Why are people still infected after receiving COVID-19 vaccines? As billions of people around the world have been vaccinated against COVID-19, reports have shown that cases of re-infection after vaccination have become more common. Experts said that this phenomenon is not surprising and does not mean that the protective effect of the vaccine has failed.
“Breakthrough infection”: Maybe the vaccination method is related
According to U.S. media reports, in the past week, at least three New York Yankees, one Olympic gymnastics alternate, several Texas state legislators, one White House official, and staff in the office of Speaker of the House of Representatives Pelosi have been arrested.

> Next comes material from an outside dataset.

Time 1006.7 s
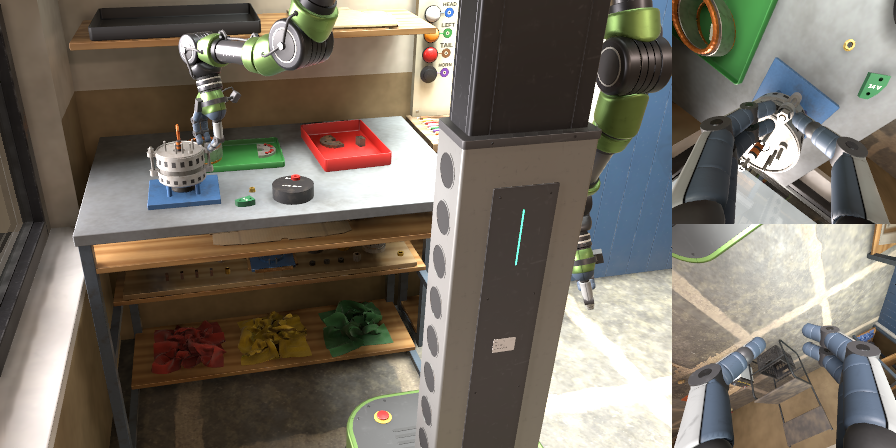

Detected positive for the new coronavirus. They all have one thing in common-everyone has been vaccinated against COVID-19.
According to experts, this phenomenon is called “breakthrough infection.” Roy Gulick, director of the Department of Infectious Diseases at Weill Cornell Medicine in New York, said that even with very effective vaccines, breakthrough infections are inevitable.
▲The vaccine is injected through the arm, so antibodies are produced in the lymph nodes and organs near the chest, but less in the nasal cavity and upper respiratory tract. According to “New York Times”
So, why is there a “breakthrough infection”?
Tulane University School of Medicine professor and physician Jay Coles explained that most of the breakthrough infections that have occurred so far are asymptomatic, which means that they only occur in the nasal cavity and upper respiratory tract and do not damage the lungs. Department or other important organs inside the body. The emergence of this phenomenon is likely to be related to the injection method of the COVID-19 vaccine.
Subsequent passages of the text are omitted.